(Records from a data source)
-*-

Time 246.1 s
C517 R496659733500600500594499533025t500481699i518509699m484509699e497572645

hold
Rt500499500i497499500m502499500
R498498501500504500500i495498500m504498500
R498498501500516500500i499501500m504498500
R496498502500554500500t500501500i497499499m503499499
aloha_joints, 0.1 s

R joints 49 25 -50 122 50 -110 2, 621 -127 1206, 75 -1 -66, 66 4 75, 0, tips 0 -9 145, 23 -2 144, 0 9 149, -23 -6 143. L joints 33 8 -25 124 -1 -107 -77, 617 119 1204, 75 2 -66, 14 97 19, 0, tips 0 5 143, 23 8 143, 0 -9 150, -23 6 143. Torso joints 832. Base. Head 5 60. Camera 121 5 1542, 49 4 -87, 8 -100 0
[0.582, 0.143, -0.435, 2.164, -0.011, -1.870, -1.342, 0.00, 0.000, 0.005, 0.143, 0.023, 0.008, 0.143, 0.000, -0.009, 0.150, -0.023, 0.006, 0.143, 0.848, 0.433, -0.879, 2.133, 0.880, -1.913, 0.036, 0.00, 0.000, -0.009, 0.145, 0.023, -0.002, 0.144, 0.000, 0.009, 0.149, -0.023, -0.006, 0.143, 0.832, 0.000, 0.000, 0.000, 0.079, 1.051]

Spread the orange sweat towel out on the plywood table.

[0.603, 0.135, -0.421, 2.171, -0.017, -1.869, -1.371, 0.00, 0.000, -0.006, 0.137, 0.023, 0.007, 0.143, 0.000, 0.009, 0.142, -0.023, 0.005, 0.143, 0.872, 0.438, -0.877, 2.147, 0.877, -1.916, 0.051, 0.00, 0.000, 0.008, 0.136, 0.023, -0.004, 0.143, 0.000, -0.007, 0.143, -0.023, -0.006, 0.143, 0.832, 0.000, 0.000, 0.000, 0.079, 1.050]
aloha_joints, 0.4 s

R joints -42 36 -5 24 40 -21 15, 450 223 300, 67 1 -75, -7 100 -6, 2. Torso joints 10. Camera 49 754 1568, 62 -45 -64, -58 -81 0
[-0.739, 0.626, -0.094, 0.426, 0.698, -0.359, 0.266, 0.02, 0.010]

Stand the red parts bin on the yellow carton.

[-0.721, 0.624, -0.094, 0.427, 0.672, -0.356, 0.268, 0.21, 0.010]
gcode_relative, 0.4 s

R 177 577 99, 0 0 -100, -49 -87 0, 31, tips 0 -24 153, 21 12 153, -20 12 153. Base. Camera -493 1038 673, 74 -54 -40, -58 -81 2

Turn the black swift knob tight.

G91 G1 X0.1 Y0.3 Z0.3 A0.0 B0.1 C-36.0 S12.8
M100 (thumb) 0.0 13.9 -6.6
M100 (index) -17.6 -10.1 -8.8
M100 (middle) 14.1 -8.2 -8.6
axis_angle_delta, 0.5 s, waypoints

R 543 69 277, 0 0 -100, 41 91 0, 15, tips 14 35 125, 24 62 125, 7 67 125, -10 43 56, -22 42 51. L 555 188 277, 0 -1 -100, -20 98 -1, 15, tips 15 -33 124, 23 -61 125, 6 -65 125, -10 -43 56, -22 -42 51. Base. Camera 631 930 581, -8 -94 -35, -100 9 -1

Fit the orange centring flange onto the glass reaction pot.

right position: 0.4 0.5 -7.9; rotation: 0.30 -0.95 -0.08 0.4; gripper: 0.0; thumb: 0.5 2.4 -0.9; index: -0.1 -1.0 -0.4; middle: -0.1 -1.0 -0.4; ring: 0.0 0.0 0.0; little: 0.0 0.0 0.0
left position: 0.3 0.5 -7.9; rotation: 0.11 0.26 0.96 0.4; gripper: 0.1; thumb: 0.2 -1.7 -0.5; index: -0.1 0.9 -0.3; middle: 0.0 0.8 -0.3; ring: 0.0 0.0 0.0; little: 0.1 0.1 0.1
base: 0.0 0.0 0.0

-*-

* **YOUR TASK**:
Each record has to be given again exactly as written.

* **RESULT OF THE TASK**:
Time 246.1 s
C517 R496659733500600500594499533025t500481699i518509699m484509699e497572645

hold
Rt500499500i497499500m502499500
R498498501500504500500i495498500m504498500
R498498501500516500500i499501500m504498500
R496498502500554500500t500501500i497499499m503499499
aloha_joints, 0.1 s

R joints 49 25 -50 122 50 -110 2, 621 -127 1206, 75 -1 -66, 66 4 75, 0, tips 0 -9 145, 23 -2 144, 0 9 149, -23 -6 143. L joints 33 8 -25 124 -1 -107 -77, 617 119 1204, 75 2 -66, 14 97 19, 0, tips 0 5 143, 23 8 143, 0 -9 150, -23 6 143. Torso joints 832. Base. Head 5 60. Camera 121 5 1542, 49 4 -87, 8 -100 0
[0.582, 0.143, -0.435, 2.164, -0.011, -1.870, -1.342, 0.00, 0.000, 0.005, 0.143, 0.023, 0.008, 0.143, 0.000, -0.009, 0.150, -0.023, 0.006, 0.143, 0.848, 0.433, -0.879, 2.133, 0.880, -1.913, 0.036, 0.00, 0.000, -0.009, 0.145, 0.023, -0.002, 0.144, 0.000, 0.009, 0.149, -0.023, -0.006, 0.143, 0.832, 0.000, 0.000, 0.000, 0.079, 1.051]

Spread the orange sweat towel out on the plywood table.

[0.603, 0.135, -0.421, 2.171, -0.017, -1.869, -1.371, 0.00, 0.000, -0.006, 0.137, 0.023, 0.007, 0.143, 0.000, 0.009, 0.142, -0.023, 0.005, 0.143, 0.872, 0.438, -0.877, 2.147, 0.877, -1.916, 0.051, 0.00, 0.000, 0.008, 0.136, 0.023, -0.004, 0.143, 0.000, -0.007, 0.143, -0.023, -0.006, 0.143, 0.832, 0.000, 0.000, 0.000, 0.079, 1.050]
aloha_joints, 0.4 s

R joints -42 36 -5 24 40 -21 15, 450 223 300, 67 1 -75, -7 100 -6, 2. Torso joints 10. Camera 49 754 1568, 62 -45 -64, -58 -81 0
[-0.739, 0.626, -0.094, 0.426, 0.698, -0.359, 0.266, 0.02, 0.010]

Stand the red parts bin on the yellow carton.

[-0.721, 0.624, -0.094, 0.427, 0.672, -0.356, 0.268, 0.21, 0.010]
gcode_relative, 0.4 s

R 177 577 99, 0 0 -100, -49 -87 0, 31, tips 0 -24 153, 21 12 153, -20 12 153. Base. Camera -493 1038 673, 74 -54 -40, -58 -81 2

Turn the black swift knob tight.

G91 G1 X0.1 Y0.3 Z0.3 A0.0 B0.1 C-36.0 S12.8
M100 (thumb) 0.0 13.9 -6.6
M100 (index) -17.6 -10.1 -8.8
M100 (middle) 14.1 -8.2 -8.6
axis_angle_delta, 0.5 s, waypoints

R 543 69 277, 0 0 -100, 41 91 0, 15, tips 14 35 125, 24 62 125, 7 67 125, -10 43 56, -22 42 51. L 555 188 277, 0 -1 -100, -20 98 -1, 15, tips 15 -33 124, 23 -61 125, 6 -65 125, -10 -43 56, -22 -42 51. Base. Camera 631 930 581, -8 -94 -35, -100 9 -1

Fit the orange centring flange onto the glass reaction pot.

right position: 0.4 0.5 -7.9; rotation: 0.30 -0.95 -0.08 0.4; gripper: 0.0; thumb: 0.5 2.4 -0.9; index: -0.1 -1.0 -0.4; middle: -0.1 -1.0 -0.4; ring: 0.0 0.0 0.0; little: 0.0 0.0 0.0
left position: 0.3 0.5 -7.9; rotation: 0.11 0.26 0.96 0.4; gripper: 0.1; thumb: 0.2 -1.7 -0.5; index: -0.1 0.9 -0.3; middle: 0.0 0.8 -0.3; ring: 0.0 0.0 0.0; little: 0.1 0.1 0.1
base: 0.0 0.0 0.0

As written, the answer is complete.